However, despite being such a big health condition, very less is known about dyslexia. The knowledge around dyslexia is so little that people often interpret it as problematic. Due to limited awareness around this condition, the affected individuals are ostracized and are marred by stigmas.
We at ETimes-TOI spoke to Suchita Pattnaik, a mother and a DIY teacher on what dyslexia means to her, how she helps her child, Shreyansh, deal with dyslexia and what all she has faced until now.
In 2010, Suchita’s eight-year-old son was diagnosed with dyslexia and following this her family severed ties with her. With nobody to lend her support, Suchita embarked on a journey in which she had to carry her emotions along with her son who was denied admission to schools due to his condition. Despite constant rejections and bullies this mother never lost her focus and years later when her son secured 96% in CBSE class 12 board exam her joy knew no bounds. Currently, Shreyansh is pursuing a course in Artificial Intelligence in a reputed college in Gurugram.

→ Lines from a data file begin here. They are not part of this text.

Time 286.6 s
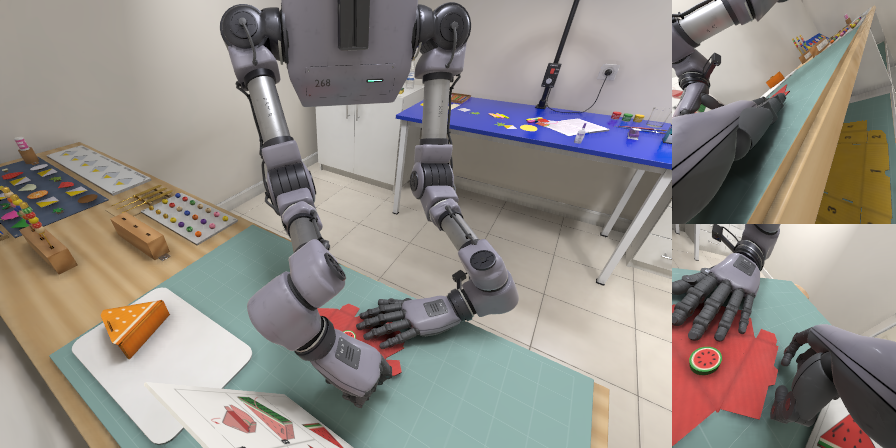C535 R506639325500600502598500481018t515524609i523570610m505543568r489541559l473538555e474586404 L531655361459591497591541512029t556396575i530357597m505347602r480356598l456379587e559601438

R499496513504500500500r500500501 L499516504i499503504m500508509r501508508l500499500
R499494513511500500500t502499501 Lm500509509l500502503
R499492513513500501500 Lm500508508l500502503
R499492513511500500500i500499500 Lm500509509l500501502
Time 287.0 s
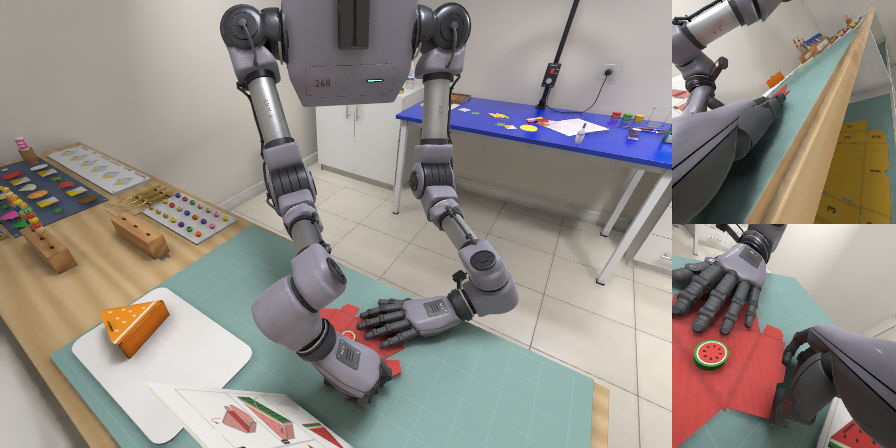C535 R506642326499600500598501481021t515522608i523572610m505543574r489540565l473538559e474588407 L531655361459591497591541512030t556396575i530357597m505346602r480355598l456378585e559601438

ETimes-TOI: What would you like people to know about dyslexic kids?
Suchita Pattnaik: In my opinion, we all should treat them normally but gently. Like all other kids they are also normal kids with special abilities and people must know that dyslexic kids are also intelligent. If they are coding, they are the best at it, if they are solving mathematical problems, they will do it faster than any other student. So bullying them and making them feel inferior to others should be discouraged. We should be more empathetic and inclusive towards them.
ETimes-TOI: What are the most disturbing comments and reactions you come across?
Suchita Pattnaik: Comments like ‘abnormal’ and ‘crack’ were the most disturbing comments but my determination and my son’s zeal to learn was much stronger than those negative comments. Therefore, we did not pay much attention to such comments.
ETimes-TOI: Any parenting tips you’d like to share with parents of dyslexic kids?
Suchita Pattnaik: Few things we must keep in mind such as looking for assistance at school, finding people who can connect with our kids, assure that they receive continuous support and encouragement so that they can put what they’ve learned during the treatment into practice.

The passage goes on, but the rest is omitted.